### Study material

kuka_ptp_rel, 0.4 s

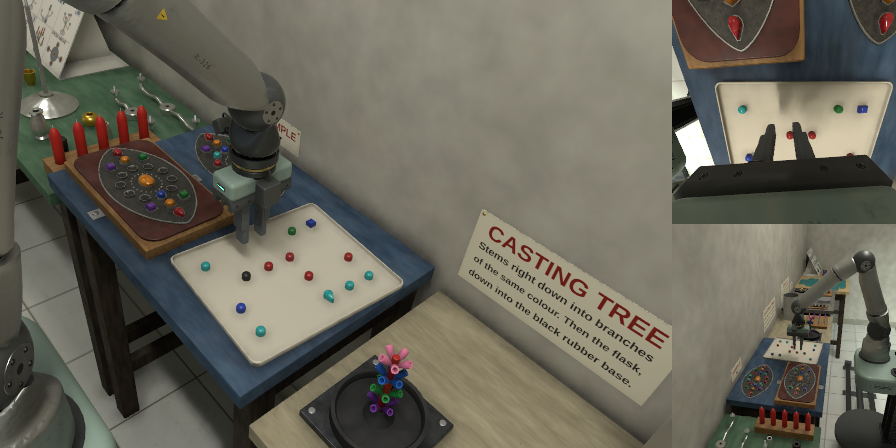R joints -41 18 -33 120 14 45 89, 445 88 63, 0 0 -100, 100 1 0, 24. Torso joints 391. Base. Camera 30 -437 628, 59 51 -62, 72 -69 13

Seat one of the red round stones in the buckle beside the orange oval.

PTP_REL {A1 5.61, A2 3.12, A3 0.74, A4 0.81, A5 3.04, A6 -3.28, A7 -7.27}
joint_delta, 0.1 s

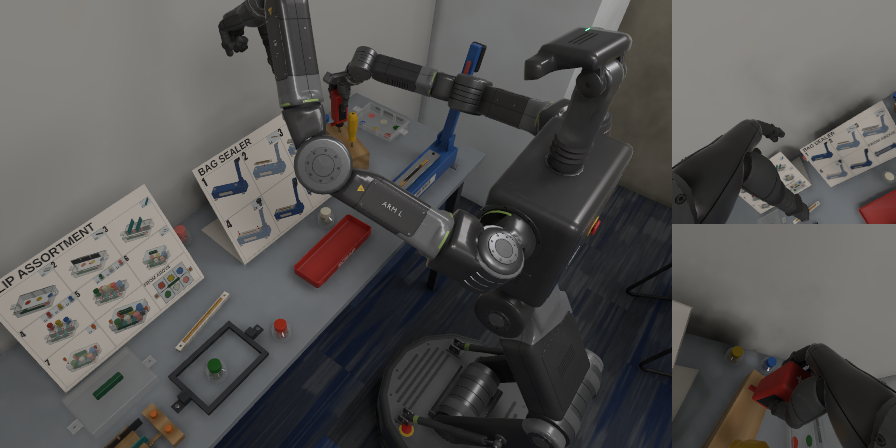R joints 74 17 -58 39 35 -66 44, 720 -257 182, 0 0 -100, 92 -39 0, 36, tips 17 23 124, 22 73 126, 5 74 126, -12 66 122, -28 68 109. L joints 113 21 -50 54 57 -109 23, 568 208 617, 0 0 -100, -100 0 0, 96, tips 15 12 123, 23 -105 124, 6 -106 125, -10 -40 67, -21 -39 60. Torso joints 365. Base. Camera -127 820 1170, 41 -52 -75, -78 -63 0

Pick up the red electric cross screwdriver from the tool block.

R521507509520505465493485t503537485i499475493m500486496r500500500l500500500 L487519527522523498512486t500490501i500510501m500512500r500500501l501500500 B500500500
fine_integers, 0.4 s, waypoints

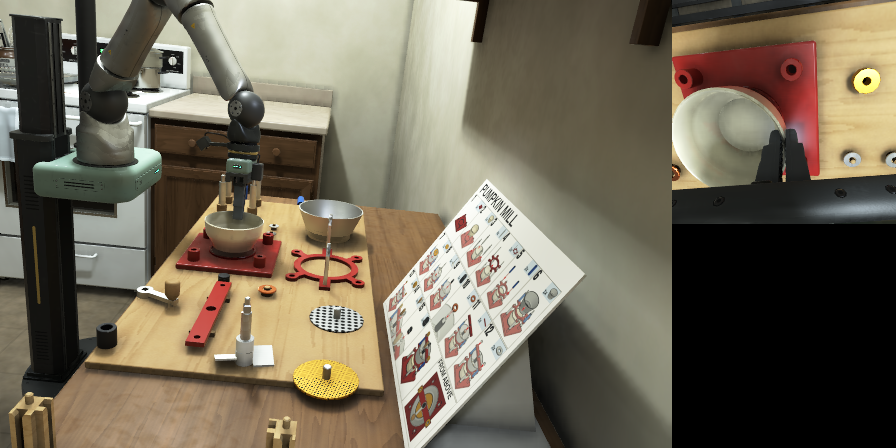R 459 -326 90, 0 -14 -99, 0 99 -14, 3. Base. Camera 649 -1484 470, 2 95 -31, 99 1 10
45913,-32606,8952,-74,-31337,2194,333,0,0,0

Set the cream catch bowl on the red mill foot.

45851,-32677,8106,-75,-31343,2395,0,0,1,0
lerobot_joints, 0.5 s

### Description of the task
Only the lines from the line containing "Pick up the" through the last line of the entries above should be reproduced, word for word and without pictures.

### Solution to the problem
Pick up the red electric cross screwdriver from the tool block.

R521507509520505465493485t503537485i499475493m500486496r500500500l500500500 L487519527522523498512486t500490501i500510501m500512500r500500501l501500500 B500500500
fine_integers, 0.4 s, waypoints

R 459 -326 90, 0 -14 -99, 0 99 -14, 3. Base. Camera 649 -1484 470, 2 95 -31, 99 1 10
45913,-32606,8952,-74,-31337,2194,333,0,0,0

Set the cream catch bowl on the red mill foot.

45851,-32677,8106,-75,-31343,2395,0,0,1,0
lerobot_joints, 0.5 s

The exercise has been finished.